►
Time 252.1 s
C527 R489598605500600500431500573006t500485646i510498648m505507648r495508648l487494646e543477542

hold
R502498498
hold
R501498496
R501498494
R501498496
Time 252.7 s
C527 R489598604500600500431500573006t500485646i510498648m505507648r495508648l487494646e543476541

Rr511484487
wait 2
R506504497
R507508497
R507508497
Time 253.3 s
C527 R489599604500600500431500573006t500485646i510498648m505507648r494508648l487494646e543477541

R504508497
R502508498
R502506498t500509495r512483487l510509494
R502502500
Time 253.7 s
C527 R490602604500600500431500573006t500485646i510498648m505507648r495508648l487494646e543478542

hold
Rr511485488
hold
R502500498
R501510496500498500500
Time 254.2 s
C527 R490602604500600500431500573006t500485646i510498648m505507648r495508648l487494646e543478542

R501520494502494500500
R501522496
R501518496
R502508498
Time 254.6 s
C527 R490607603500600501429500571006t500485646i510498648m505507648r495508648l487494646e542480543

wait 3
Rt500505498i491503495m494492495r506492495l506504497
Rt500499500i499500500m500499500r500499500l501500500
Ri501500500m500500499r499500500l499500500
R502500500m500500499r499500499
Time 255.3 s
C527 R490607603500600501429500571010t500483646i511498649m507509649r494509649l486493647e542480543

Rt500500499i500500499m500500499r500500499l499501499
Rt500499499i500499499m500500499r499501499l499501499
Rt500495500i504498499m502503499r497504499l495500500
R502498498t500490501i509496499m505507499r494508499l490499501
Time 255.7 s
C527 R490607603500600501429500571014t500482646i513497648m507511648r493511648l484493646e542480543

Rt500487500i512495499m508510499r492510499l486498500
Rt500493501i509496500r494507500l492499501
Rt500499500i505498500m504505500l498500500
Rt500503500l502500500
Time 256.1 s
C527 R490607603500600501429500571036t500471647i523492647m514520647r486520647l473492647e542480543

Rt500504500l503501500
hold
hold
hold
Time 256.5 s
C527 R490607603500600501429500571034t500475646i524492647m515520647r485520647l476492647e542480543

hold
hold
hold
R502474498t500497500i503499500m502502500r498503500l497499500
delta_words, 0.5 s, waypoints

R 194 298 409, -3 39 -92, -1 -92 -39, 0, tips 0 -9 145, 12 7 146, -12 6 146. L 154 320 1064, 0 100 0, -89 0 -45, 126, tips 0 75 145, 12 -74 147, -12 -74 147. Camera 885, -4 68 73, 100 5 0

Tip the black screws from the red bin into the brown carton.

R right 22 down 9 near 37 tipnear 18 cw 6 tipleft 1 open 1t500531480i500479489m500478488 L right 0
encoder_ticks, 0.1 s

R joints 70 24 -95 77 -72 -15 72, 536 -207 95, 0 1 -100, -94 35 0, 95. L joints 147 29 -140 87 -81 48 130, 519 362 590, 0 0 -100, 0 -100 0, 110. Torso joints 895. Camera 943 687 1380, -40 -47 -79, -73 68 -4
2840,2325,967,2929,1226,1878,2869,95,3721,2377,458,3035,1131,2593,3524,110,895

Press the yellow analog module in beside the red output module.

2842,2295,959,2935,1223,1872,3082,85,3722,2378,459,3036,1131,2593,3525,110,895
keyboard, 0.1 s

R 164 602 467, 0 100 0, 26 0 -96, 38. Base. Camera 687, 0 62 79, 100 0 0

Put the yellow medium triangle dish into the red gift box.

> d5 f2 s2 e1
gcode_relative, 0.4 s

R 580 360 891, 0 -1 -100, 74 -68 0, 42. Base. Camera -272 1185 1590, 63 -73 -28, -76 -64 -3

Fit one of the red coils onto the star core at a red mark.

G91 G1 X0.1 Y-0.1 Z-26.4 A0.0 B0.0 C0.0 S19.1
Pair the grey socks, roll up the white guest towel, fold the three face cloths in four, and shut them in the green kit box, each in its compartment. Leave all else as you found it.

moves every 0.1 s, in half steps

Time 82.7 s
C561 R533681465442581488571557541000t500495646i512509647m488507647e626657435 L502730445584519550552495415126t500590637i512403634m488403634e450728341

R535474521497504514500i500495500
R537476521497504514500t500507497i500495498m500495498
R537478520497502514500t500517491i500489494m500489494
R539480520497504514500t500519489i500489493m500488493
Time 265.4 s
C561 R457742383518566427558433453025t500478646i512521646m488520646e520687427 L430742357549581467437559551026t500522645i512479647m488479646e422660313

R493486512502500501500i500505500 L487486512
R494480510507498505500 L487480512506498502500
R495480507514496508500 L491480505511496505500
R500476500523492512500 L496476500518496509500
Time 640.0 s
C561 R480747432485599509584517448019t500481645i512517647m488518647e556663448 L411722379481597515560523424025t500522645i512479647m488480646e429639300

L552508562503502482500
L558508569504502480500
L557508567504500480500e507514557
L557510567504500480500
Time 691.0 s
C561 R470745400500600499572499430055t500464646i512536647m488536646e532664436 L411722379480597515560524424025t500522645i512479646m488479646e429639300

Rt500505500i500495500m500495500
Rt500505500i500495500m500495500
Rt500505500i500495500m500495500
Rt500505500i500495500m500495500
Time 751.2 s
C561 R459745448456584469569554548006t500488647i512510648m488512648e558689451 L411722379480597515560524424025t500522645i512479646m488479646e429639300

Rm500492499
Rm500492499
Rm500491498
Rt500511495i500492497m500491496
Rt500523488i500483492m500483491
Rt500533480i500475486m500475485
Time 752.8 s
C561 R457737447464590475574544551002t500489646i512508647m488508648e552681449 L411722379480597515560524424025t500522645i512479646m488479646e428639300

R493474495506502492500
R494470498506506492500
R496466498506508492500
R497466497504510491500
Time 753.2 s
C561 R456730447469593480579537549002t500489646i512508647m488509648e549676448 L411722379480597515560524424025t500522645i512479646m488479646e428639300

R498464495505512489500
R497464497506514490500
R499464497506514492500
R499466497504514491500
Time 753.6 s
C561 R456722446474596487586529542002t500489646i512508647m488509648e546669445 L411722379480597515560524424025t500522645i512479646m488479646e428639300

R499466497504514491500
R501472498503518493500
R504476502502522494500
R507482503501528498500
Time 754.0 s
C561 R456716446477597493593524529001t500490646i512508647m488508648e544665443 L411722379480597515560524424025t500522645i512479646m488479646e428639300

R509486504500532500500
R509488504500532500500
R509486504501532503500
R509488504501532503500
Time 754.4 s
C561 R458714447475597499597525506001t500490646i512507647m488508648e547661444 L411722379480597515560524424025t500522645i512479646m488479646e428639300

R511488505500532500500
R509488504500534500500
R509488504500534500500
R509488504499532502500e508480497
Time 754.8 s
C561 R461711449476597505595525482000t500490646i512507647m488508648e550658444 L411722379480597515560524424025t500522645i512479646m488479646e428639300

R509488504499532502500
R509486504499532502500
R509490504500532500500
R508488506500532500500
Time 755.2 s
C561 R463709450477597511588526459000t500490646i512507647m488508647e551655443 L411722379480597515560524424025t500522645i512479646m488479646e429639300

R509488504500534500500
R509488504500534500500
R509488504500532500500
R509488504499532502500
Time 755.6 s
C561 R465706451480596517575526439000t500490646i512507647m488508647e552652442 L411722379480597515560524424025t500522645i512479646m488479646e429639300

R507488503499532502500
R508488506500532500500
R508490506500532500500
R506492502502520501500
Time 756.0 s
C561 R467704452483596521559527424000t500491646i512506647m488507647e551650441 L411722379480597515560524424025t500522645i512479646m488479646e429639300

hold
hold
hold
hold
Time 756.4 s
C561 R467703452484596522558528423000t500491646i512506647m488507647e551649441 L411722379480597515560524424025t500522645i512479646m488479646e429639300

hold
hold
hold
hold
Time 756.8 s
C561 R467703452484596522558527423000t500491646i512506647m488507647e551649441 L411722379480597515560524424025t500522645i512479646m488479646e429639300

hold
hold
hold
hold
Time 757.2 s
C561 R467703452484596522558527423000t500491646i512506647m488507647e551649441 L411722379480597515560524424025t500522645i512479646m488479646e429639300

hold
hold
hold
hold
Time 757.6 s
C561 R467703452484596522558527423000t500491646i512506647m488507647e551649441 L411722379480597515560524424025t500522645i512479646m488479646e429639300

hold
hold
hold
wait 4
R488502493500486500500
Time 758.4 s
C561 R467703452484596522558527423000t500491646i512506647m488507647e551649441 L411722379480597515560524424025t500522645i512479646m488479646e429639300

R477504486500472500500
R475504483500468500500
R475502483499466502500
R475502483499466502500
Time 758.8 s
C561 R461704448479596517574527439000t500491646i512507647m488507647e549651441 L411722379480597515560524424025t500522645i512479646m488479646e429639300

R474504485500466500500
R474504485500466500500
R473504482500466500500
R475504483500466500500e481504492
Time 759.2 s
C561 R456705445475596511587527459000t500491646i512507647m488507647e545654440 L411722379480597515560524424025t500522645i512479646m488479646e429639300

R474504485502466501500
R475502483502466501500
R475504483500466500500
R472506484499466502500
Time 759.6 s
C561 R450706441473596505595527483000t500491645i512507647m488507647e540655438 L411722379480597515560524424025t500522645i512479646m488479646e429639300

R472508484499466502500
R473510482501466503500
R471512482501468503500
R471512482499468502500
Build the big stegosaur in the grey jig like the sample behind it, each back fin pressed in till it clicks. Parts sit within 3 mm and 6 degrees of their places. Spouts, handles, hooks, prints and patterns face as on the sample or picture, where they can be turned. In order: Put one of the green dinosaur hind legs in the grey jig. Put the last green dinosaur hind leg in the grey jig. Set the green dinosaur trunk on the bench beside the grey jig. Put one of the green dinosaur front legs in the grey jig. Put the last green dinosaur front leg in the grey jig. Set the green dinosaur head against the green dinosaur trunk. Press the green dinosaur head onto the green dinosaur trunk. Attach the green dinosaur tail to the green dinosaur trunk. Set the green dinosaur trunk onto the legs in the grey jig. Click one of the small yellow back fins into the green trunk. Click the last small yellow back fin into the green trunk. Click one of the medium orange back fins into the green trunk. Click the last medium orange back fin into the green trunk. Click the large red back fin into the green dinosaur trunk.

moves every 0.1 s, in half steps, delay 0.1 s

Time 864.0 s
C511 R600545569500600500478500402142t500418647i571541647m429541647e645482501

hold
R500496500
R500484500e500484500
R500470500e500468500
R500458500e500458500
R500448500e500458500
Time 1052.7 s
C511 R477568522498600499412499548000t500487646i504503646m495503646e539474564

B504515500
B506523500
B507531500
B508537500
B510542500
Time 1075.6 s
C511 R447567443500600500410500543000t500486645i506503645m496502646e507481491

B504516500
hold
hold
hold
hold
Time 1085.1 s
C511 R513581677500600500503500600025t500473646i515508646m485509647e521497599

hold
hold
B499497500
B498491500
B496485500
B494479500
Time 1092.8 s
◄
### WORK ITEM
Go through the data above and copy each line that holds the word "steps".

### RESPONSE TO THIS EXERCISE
moves every 0.1 s, in half steps
moves every 0.1 s, in half steps, delay 0.1 s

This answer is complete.